“The hallway is crowded with so many people,” one girl wrote to her father as those on board contacted relatives from the ship.
Teenagers on the stricken South Korean ferry sent heartbreaking messages to their families as it capsized and sank.
Mobile phone footage and messages from passengers suggest they were advised to stay where they were as they vessel listed severely to one side.

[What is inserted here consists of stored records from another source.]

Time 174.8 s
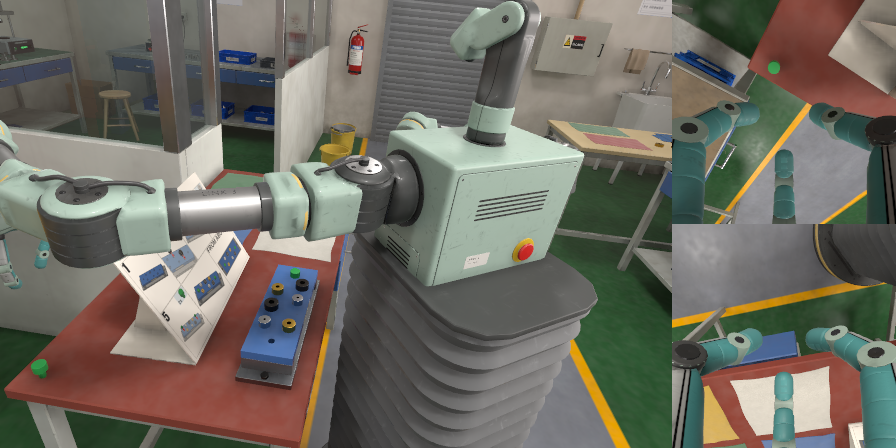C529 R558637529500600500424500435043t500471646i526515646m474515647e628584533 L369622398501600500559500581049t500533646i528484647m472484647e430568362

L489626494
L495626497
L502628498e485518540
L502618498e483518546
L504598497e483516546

But the advice may have effectively sealed the fates of many of those on board, making escape impossible as the ferry sank into the icy depths.

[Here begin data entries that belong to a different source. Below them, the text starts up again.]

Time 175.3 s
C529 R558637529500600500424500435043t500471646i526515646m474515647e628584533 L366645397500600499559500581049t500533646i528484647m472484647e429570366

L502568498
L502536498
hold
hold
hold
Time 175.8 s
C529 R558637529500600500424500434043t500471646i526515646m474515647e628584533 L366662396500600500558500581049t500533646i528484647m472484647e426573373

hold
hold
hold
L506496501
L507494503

One 18-year-old student messaged his mother on the KakaoTalk messaging app at 9.27am (1.27am UK time) – shortly after the ferry sent its first distress call.
He wrote: “Mum, I’m sending this because I might not be able to say it later. I love you.”
Seven minutes later his mother – unaware of the trouble the vessel was in – replied: “Why? … I thought you don’t check your KakaoTalk messages.
“Me too son… I love you.”
There are reports that the young man involved may be one of the lucky 179 survivors rescued before the ship capsized and went under the water.
Another student sent a series of messages to friends in a theatre club just after 9am.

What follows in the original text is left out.